Terra dei Fuochi, ad Acerra la “Fiaccolata per la Vita” con Di Maio e Di Battista

I vertici del Movimento Cinque Stelle puntano più che mai sulla terribile situazione ambientale in cui versano ancora i territori della Campania.  Stasera saranno i due leader nazionali del Movimento Cinque Stelle, il vicepresidente della Camera Luigi Di Maio e Alessandro Di Battista, a capeggiare la “Fiaccolata per la Vita” in una delle aree simbolo della Terra dei Fuochi: Acerra. Il corteo partirà alle 19 dal centro della città dell’inceneritore.
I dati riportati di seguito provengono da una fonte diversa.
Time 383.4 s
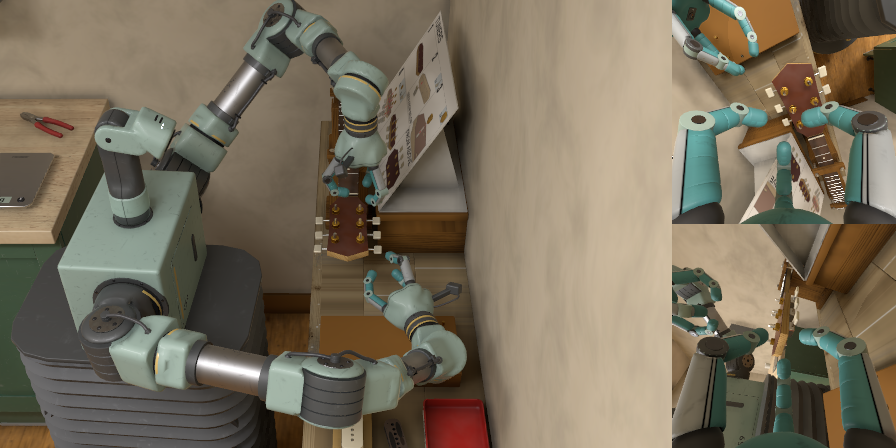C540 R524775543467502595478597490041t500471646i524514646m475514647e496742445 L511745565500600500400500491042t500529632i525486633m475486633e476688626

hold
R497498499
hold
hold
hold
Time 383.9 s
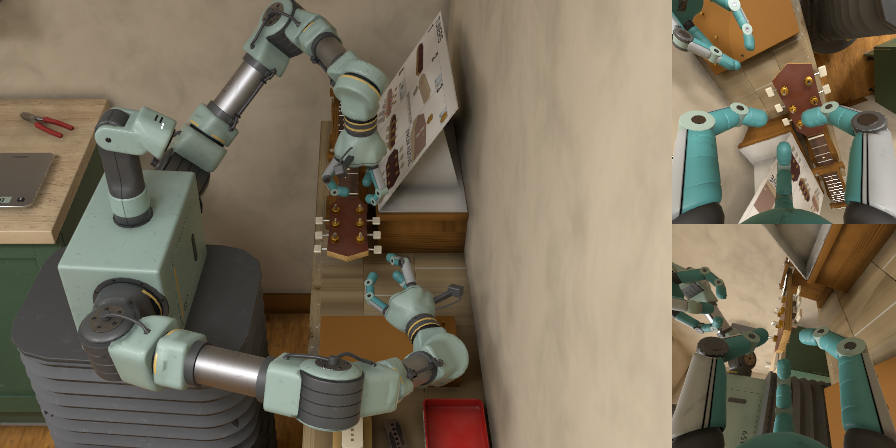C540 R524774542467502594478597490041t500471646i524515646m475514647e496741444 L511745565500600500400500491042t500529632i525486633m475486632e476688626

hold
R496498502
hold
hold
Sono attesi anche il parroco della Terra dei Fuochi, don Maurizio Patriciello, e il dottor Antonio Marfella, il noto medico dell’istituto nazionale dei tumori “Pascale”.  Il tentativo delle associazioni ambientaliste è di rimettere al centro dell’agenda politica la questione dei roghi tossici, che continuano imperterriti a flagellare la Campania, dello scarico abusivo dei rifiuti e della presenza di impianti industriali fortemente inquinanti.  ” Non  è cambiato nulla: qui si continua a morire di tumore, a tutte le età “, sostengono gli ecologisti che stanno conducendo da anni, spesso in modo troppo isolato, la battaglia contro l’ecomafia.